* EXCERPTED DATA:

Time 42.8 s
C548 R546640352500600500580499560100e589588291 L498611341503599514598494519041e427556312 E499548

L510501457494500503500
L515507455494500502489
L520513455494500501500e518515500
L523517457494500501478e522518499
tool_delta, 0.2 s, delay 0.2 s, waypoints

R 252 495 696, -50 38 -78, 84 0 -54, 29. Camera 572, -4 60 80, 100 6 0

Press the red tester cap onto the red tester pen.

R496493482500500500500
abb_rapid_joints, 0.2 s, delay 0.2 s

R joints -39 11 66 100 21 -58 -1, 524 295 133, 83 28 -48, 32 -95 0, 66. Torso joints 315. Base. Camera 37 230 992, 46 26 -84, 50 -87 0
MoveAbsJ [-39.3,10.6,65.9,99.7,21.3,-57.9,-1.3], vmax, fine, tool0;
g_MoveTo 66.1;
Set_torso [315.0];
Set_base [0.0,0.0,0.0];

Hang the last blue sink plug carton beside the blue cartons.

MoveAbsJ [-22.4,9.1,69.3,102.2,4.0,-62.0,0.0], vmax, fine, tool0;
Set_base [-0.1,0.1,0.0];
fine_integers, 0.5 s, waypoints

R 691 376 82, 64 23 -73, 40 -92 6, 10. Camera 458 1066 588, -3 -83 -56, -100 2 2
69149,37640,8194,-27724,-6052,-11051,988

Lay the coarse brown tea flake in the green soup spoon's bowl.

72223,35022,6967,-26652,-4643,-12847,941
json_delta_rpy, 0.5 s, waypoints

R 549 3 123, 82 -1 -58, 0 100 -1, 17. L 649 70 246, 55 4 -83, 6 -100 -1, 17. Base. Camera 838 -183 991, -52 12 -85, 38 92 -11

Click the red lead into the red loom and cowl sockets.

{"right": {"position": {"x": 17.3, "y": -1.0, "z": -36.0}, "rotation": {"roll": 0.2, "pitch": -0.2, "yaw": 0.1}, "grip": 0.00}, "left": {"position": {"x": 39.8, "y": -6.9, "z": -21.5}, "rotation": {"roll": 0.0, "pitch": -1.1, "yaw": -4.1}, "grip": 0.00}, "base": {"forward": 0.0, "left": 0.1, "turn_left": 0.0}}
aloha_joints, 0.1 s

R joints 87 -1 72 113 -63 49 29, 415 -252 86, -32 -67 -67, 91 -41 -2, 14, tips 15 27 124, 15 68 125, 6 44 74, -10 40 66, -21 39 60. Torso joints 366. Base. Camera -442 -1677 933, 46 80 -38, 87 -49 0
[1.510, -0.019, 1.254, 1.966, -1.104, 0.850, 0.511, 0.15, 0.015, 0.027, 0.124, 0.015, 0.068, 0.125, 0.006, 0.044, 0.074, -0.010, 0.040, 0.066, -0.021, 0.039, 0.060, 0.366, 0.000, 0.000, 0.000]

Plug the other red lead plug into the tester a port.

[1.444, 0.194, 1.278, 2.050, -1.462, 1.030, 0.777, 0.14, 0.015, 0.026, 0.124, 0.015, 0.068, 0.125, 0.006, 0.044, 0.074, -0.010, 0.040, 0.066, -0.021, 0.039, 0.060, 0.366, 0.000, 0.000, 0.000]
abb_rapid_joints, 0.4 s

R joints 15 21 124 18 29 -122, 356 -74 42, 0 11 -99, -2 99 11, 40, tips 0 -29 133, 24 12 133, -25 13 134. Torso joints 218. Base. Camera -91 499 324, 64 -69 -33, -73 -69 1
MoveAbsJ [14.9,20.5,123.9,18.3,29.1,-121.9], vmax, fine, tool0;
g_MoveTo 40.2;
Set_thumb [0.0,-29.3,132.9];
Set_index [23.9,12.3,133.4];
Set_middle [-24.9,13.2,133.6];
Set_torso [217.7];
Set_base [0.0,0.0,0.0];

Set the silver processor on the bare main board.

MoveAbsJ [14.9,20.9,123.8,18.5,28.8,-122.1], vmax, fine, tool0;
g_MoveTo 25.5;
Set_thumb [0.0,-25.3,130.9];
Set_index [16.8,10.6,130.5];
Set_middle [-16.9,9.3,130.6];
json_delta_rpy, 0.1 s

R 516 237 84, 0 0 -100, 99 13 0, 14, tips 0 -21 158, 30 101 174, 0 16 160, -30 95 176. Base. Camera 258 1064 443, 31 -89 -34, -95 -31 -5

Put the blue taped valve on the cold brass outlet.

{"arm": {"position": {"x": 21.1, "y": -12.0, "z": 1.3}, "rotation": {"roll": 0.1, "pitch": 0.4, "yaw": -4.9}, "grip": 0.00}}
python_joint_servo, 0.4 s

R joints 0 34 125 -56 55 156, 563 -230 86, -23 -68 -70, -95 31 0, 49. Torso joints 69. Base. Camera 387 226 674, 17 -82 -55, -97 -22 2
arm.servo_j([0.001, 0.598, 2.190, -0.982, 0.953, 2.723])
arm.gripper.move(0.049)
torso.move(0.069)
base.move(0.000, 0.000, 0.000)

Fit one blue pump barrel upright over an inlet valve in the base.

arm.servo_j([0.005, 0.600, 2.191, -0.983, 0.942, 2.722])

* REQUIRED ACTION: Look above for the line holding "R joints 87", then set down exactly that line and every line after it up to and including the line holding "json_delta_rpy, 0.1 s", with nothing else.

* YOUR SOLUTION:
R joints 87 -1 72 113 -63 49 29, 415 -252 86, -32 -67 -67, 91 -41 -2, 14, tips 15 27 124, 15 68 125, 6 44 74, -10 40 66, -21 39 60. Torso joints 366. Base. Camera -442 -1677 933, 46 80 -38, 87 -49 0
[1.510, -0.019, 1.254, 1.966, -1.104, 0.850, 0.511, 0.15, 0.015, 0.027, 0.124, 0.015, 0.068, 0.125, 0.006, 0.044, 0.074, -0.010, 0.040, 0.066, -0.021, 0.039, 0.060, 0.366, 0.000, 0.000, 0.000]

Plug the other red lead plug into the tester a port.

[1.444, 0.194, 1.278, 2.050, -1.462, 1.030, 0.777, 0.14, 0.015, 0.026, 0.124, 0.015, 0.068, 0.125, 0.006, 0.044, 0.074, -0.010, 0.040, 0.066, -0.021, 0.039, 0.060, 0.366, 0.000, 0.000, 0.000]
abb_rapid_joints, 0.4 s

R joints 15 21 124 18 29 -122, 356 -74 42, 0 11 -99, -2 99 11, 40, tips 0 -29 133, 24 12 133, -25 13 134. Torso joints 218. Base. Camera -91 499 324, 64 -69 -33, -73 -69 1
MoveAbsJ [14.9,20.5,123.9,18.3,29.1,-121.9], vmax, fine, tool0;
g_MoveTo 40.2;
Set_thumb [0.0,-29.3,132.9];
Set_index [23.9,12.3,133.4];
Set_middle [-24.9,13.2,133.6];
Set_torso [217.7];
Set_base [0.0,0.0,0.0];

Set the silver processor on the bare main board.

MoveAbsJ [14.9,20.9,123.8,18.5,28.8,-122.1], vmax, fine, tool0;
g_MoveTo 25.5;
Set_thumb [0.0,-25.3,130.9];
Set_index [16.8,10.6,130.5];
Set_middle [-16.9,9.3,130.6];
json_delta_rpy, 0.1 s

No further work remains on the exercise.